The influences of the damping rate \(\gamma _{1}/\gamma _{0}\) on the \(V_{i}\) and \(V_{t}\) are plotted as a function in Fig. 4 with \(\varepsilon =0.08\varepsilon _{c}\), \(\gamma _{0}=0.02\), \(\gamma _{2}=2\gamma _{1}\), \(\gamma _{3}=4\gamma _{1}\), \(\gamma _{4}=5\gamma _{1}\), \(\kappa _{1}=5\gamma _{1}\), \(\kappa _{2}=0.5\kappa _{1}\), and \(\ \kappa _{3}=0.2\kappa _{1}\). From Fig. 4, one can see that the values of \(V_{i}\) and \(V_{t}\) increase with the increase of the damping rates. When \(\gamma _{1}/\gamma _{0}>2\), \(V_{t}>1\), the quadripartite quantum steering can not be obtained by the cascaded nonlinear process. The damping rate of parametric optical field is smaller than that of pump light, so that all optical fields can resonate in the cavity. A smaller damping rate of parametric optical field can obtain a better multipartite quantum steering correlation.
Figure 5 shows that the values of Vi and \(V_{t}\) versus \(\varepsilon\) with \(\gamma _{0}=\gamma _{1}=0.02\), \(\gamma _{2}=2\gamma _{1}\), \(\gamma _{3}=4\gamma _{1}\), \(\gamma _{4}=5\gamma _{1}\), \(\kappa _{1}=5\gamma _{1}\), \(\kappa _{2}=0.5\kappa _{1}\), \(\kappa _{3}=0.2\kappa _{1}\), and \(\omega =5\gamma _{0}\). It can be clearly seen that the value of \(V_{i}\) is below 1 and most importantly, \(V_{t}\) is also below 1 in the whole range, which demonstrates the success of the quadripartite EPR steering again. With the increase of pump power, the values of Vi and \(V_{t}\) increase linearly. When the pump is weak, a better multipartite EPR steering can be obtained. It can be seen from the above analysis, the genuine quadripartite EPR steering can be generated below the threshold by cascaded nonlinear processes in our scheme.
Without the threshold
In the condition of without oscillation threshold, only when \(\varepsilon <\varepsilon _{c}^{^{\prime }}\) the system is stable and the the linearization method is effective. Figure 6 depicts \(V_{i}\) and \(V_{t}\) versus the normalized analysis frequency \(\Omega =\omega /\gamma _{0}\) for \(\gamma _{0}=0.1\), \(\gamma _{1}=\gamma _{3}=0.2\gamma _{0}\), \(\gamma _{2}=0.4\gamma _{0}\), \(\gamma _{4}=0.1\gamma _{0}\), \(\kappa _{1}=0.1\gamma _{0}\), \(\kappa _{2}=4\kappa _{1}\), \(\kappa _{3}=2\kappa _{1},\) and \(\varepsilon =0.5\varepsilon _{c}^{^{\prime }}\). The curves of \(V_{i}\) and \(V_{t}\) are below 1 in the whole range of \(\Omega\) which shows that the genuine quadripartite EPR steering can be generated in the case of without the threshold.

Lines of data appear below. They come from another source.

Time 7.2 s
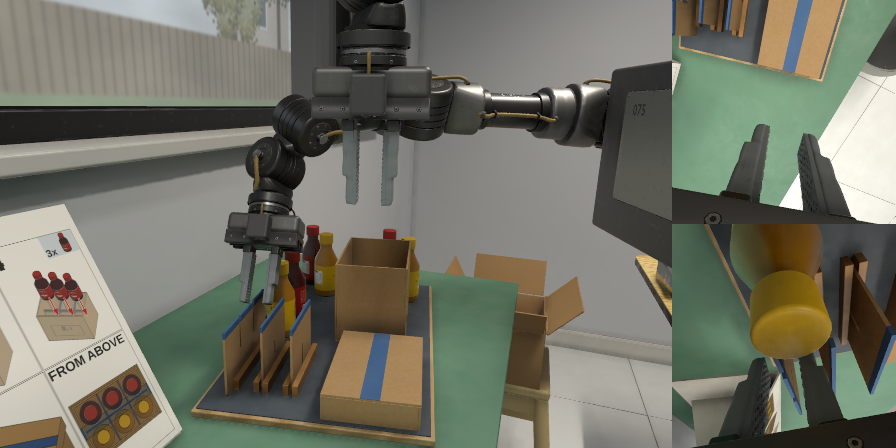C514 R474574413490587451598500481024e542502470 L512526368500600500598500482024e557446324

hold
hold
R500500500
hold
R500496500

Figure 7 shows the effects of the nonlinear coupling parameter \(\kappa _{2}/\kappa _{1}\) on \(V_{i}\) and \(V_{t}\) with \(\gamma _{0}=0.1\), \(\gamma _{1}=\gamma _{3}=0.2\gamma _{0}\), \(\gamma _{2}=0.4\gamma _{0}\), \(\gamma _{4}=0.1\gamma _{0}\), \(\kappa _{1}=0.1\gamma _{0}\), \(\kappa _{3}=2\kappa _{1}\), and \(\varepsilon =0.5\varepsilon _{c}^{^{\prime }}\). One can see that when \(\kappa _{2}<0.1\kappa _{1}\), the values of \(V_{i}\) and \(V_{t}\) are all above 1 and there is a sharp decline. In this case, the quadripartite EPR steering can not be obtained. However, when \(\kappa _{2}>0.1\kappa _{1}\), it is clearly see that \(V_{i}\) and \(V_{t}\) are all below 1, and the quadripartite EPR steering are present.

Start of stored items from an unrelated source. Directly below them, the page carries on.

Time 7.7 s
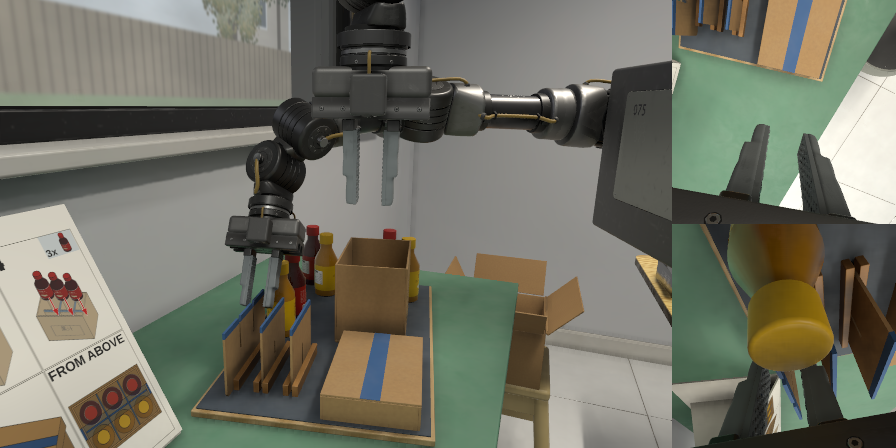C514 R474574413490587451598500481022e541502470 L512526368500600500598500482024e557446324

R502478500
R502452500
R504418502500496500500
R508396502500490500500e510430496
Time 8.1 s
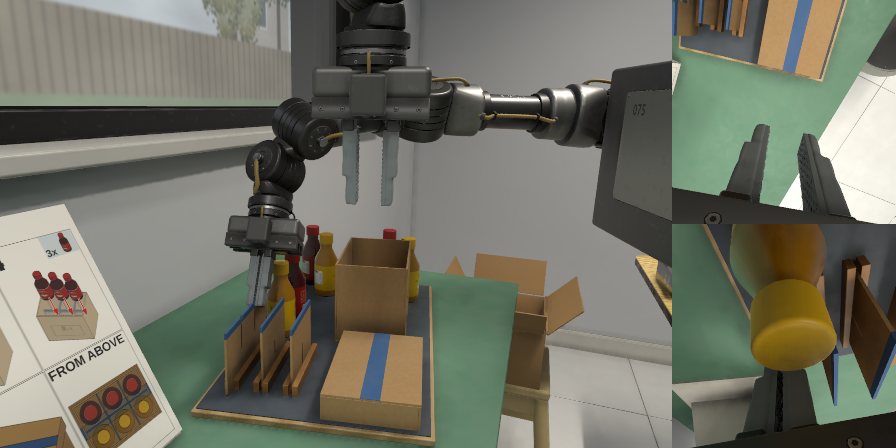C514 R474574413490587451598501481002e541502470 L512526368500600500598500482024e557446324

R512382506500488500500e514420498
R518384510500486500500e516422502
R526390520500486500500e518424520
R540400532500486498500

Figure 8 describes \(V_{i}\) and \(V_{t}\) versus the damping rates \(\gamma _{1}/\gamma _{0}\) with \(\gamma _{0}=0.1\), \(\gamma _{2}=0.4\gamma _{0}\), \(\gamma _{3}=0.2\gamma _{0}\), \(\gamma _{4}=0.1\gamma _{0}\), \(\kappa _{1}=0.1\gamma _{0}\), \(\kappa _{2}=4\kappa _{1}\), \(\kappa _{3}=2\kappa _{1}\), and \(\varepsilon =0.5\varepsilon _{c}^{^{\prime }}\). As shown in Fig. 8, the values of \(V_{i}\) and \(V_{t}\) are all below 1 in whole range, which also demonstrates the success of the quadripartite EPR steering.

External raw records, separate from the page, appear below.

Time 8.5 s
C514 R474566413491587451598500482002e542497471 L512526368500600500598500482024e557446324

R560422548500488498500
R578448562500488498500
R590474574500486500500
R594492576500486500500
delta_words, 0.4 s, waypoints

Finally, the effects of changing pump value \(\varepsilon\) on the \(V_{i}\) and \(V_{t}\) with \(\gamma _{0}=0.1\), \(\gamma _{1}=\gamma _{3}=0.2\gamma _{0}\), \(\gamma _{2}=0.4\gamma _{0}\), \(\gamma _{4}=0.1\gamma _{0}\), \(\kappa _{1}=0.1\gamma _{0}\), \(\kappa _{2}=4\kappa _{1}\), \(\kappa _{3}=2\kappa _{1}\) is plotted in Fig. 9. It is shown that the values of the \(V_{i}\) and \(V_{t}\) are all below 1 and a better multipartite EPR steering can be obtained for weaker pump which is same to the case in Fig. 5. This may be because its quantum properties become apparent when the pump power is weak. Generally speaking, the genuine quadripartite EPR steering can be confirmed when the system without oscillation threshold.